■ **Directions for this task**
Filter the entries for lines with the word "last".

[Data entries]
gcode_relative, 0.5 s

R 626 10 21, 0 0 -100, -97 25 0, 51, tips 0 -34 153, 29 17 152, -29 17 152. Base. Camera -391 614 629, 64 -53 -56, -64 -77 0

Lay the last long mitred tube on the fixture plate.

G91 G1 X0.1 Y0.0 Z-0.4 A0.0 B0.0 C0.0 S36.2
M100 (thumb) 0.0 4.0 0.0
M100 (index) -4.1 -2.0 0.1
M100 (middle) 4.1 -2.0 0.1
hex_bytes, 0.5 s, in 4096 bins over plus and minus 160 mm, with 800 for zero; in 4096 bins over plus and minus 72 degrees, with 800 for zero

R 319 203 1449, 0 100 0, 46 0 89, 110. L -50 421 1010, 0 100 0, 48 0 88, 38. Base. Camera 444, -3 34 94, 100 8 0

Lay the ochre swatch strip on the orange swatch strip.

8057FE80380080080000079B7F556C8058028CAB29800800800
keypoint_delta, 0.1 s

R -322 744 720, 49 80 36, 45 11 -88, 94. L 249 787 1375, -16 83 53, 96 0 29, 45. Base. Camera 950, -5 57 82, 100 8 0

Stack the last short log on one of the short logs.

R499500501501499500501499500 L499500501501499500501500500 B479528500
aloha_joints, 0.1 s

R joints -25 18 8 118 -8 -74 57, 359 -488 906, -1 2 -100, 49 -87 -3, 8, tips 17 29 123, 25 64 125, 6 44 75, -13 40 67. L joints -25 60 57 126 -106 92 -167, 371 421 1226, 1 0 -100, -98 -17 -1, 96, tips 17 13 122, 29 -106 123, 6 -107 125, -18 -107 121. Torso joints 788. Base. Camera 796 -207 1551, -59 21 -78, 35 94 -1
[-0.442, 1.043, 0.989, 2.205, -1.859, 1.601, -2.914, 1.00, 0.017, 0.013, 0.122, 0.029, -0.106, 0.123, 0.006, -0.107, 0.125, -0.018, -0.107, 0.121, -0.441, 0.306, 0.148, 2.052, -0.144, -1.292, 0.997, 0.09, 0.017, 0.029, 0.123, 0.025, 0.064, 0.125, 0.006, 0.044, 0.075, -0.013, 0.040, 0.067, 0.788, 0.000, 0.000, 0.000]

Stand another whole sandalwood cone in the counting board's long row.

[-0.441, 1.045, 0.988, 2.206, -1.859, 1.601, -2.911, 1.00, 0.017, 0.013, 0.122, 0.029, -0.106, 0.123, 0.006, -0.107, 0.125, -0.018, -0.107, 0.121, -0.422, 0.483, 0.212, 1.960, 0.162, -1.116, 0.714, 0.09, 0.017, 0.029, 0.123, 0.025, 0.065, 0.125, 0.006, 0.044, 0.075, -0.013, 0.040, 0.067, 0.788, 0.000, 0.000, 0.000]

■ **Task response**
Lay the last long mitred tube on the fixture plate.
Stack the last short log on one of the short logs.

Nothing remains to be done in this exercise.